Par exemple, la Commission européenne pour la démocratie par le droit (ou Commission de Venise), organe consultatif du Conseil de l’Europe sur les questions constitutionnelles, considère qu’une partie substantielle ou une majorité des membres du conseil de la magistrature devraient être élus par la magistrature elle-même. De plus, la Charte européenne sur le statut des juges (1998) prévoit « l'intervention d'une instance indépendante du pouvoir exécutif et du pouvoir législatif au sein de laquelle siègent au moins pour moitié des juges élus par leurs pairs suivant des modalités garantissant la représentation la plus large de ceux-ci ».

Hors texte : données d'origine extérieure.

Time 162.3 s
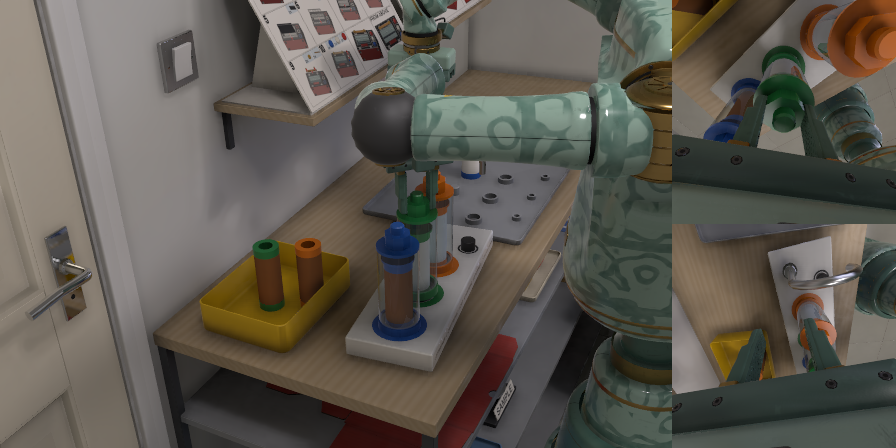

Le Comité des droits de l’homme des Nations Unies a souligné que l’exercice du pouvoir par un ministère de la Justice sur les questions judiciaires, notamment ses pouvoirs d’inspection des tribunaux, peut constituer une ingérence de la part de l’exécutif et une menace à l’encontre de l’indépendance de la magistrature.

Recommandations

Les autorités tunisiennes devraient :

  • Augmenter le nombre de juges élus afin qu’ils représentent au moins la moitié de l’ensemble des membres du et de chacun de ses comités ;
  • Supprimer la désignation du Procureur général, directeur de la justice militaire, en tant que membre du Conseil supérieur de la magistrature ;
  • Attribuer le contrôle sur le SIG au au Conseil supérieur de la magistrature ; et
  • Renforcer les garanties contre les transferts arbitraires en :
    • Exigeant que le CSM recherche des candidats volontaires pour un poste judiciaire vacant ou nouvellement créé et, en cas d’absence de tels candidats, qu’il désigne un juge déjà basé à proximité du poste ; et
    • Accorder au juge affecté à une autre juridiction le droit de faire appel de son transfert auprès d’une autorité indépendante, qui puisse examiner la légitimité de ce transfert.